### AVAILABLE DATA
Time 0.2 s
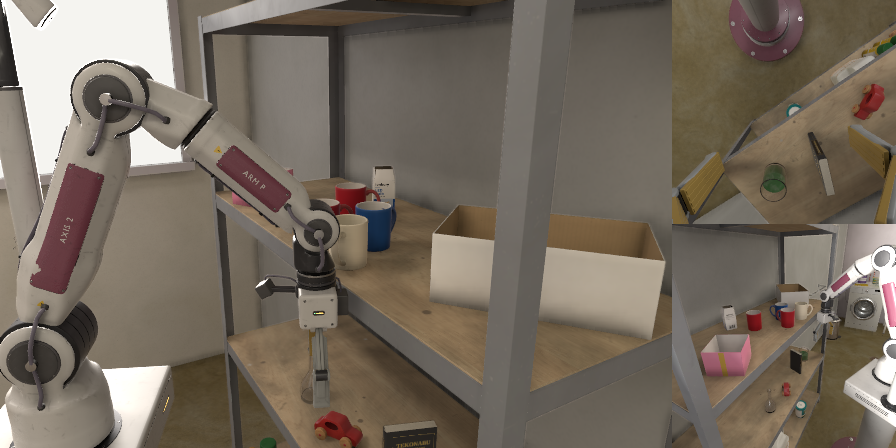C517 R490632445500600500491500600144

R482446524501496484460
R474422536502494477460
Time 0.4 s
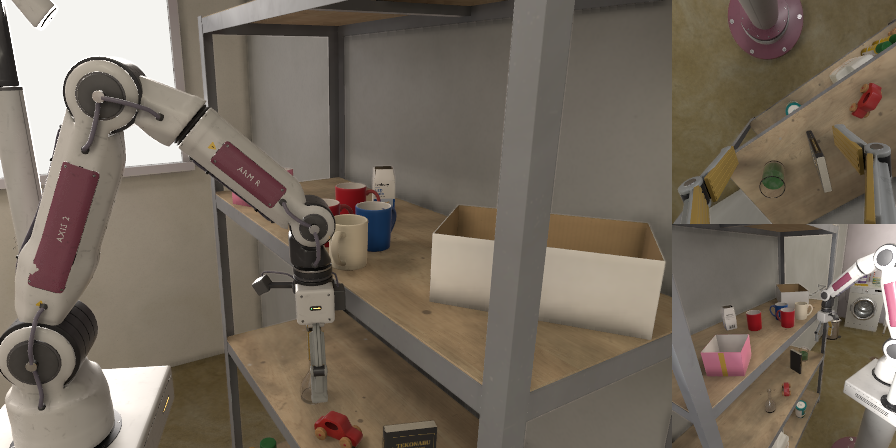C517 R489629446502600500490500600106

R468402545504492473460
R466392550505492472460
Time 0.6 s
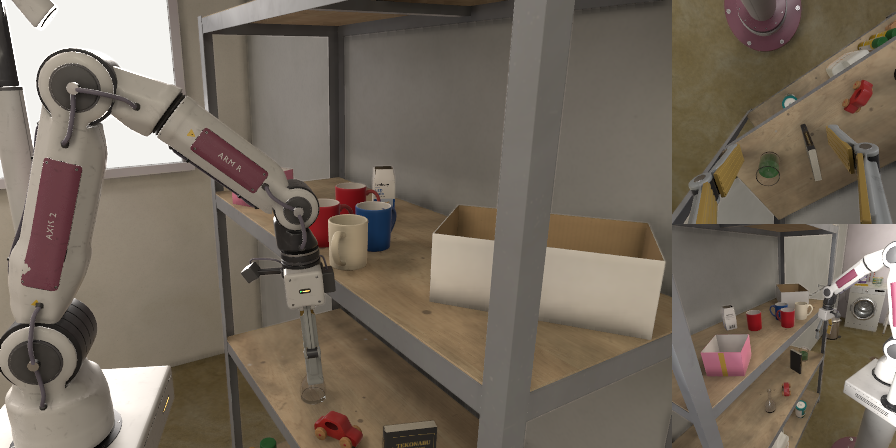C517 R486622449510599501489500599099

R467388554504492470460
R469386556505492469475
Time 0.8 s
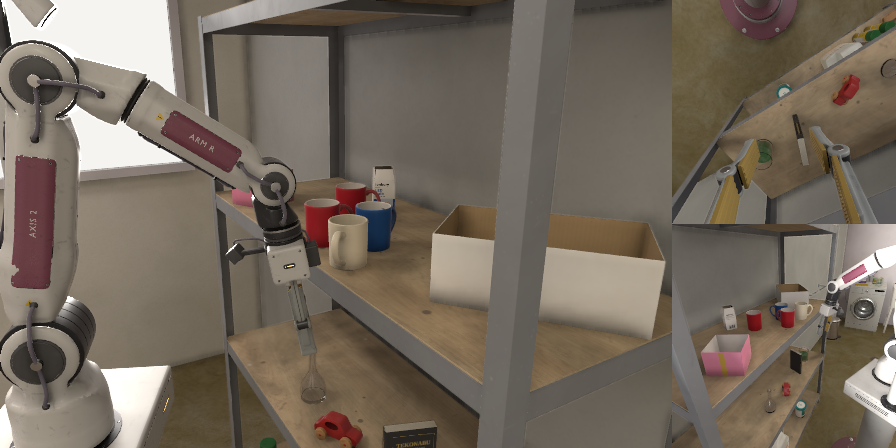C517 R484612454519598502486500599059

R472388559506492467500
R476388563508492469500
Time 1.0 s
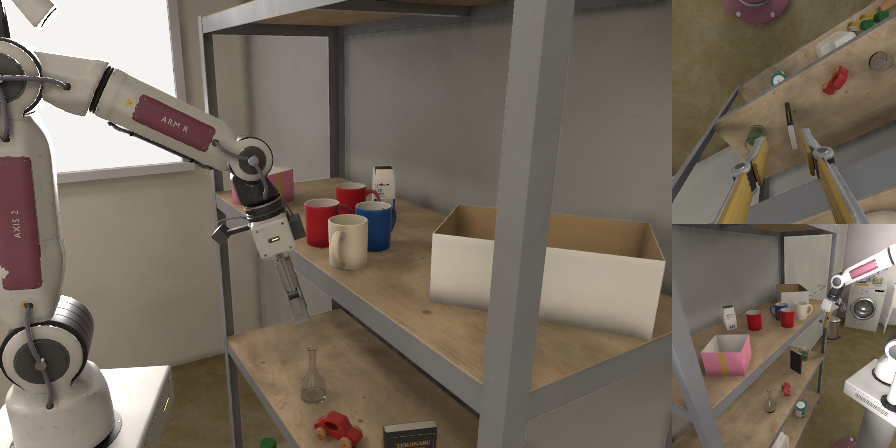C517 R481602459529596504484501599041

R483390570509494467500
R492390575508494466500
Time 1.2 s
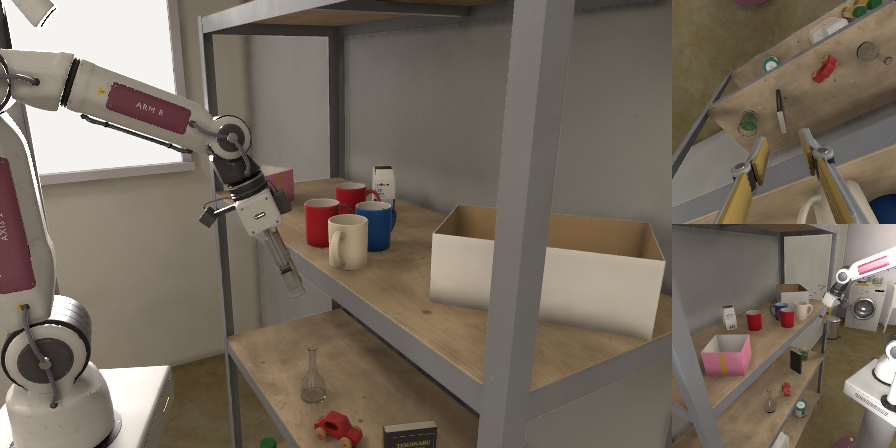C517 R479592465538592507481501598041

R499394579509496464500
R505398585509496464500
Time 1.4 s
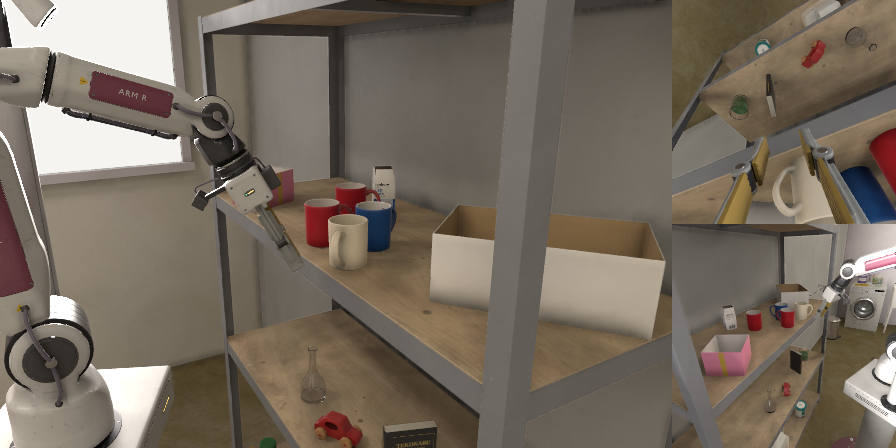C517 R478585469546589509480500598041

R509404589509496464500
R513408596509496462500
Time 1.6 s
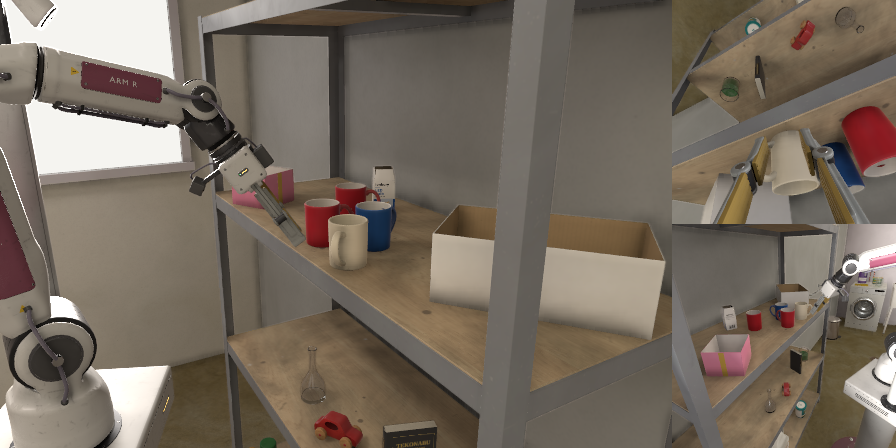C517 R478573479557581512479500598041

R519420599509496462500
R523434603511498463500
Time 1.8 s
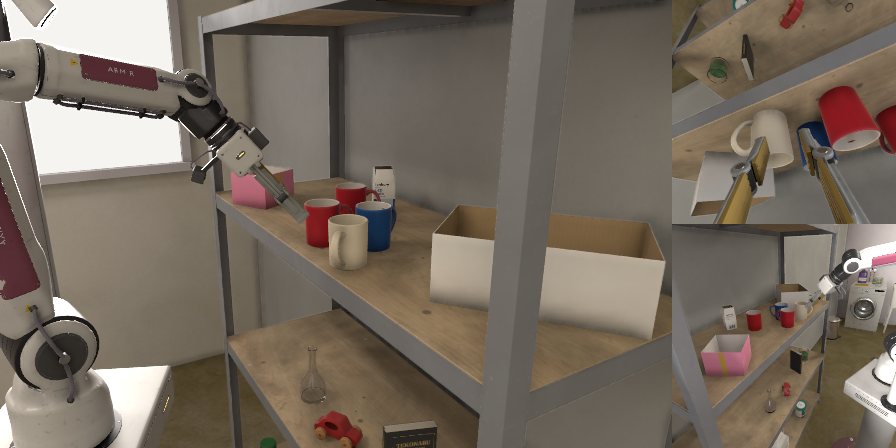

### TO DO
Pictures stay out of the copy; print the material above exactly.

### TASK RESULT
Time 0.2 s
C517 R490632445500600500491500600144

R482446524501496484460
R474422536502494477460
Time 0.4 s
C517 R489629446502600500490500600106

R468402545504492473460
R466392550505492472460
Time 0.6 s
C517 R486622449510599501489500599099

R467388554504492470460
R469386556505492469475
Time 0.8 s
C517 R484612454519598502486500599059

R472388559506492467500
R476388563508492469500
Time 1.0 s
C517 R481602459529596504484501599041

R483390570509494467500
R492390575508494466500
Time 1.2 s
C517 R479592465538592507481501598041

R499394579509496464500
R505398585509496464500
Time 1.4 s
C517 R478585469546589509480500598041

R509404589509496464500
R513408596509496462500
Time 1.6 s
C517 R478573479557581512479500598041

R519420599509496462500
R523434603511498463500
Time 1.8 s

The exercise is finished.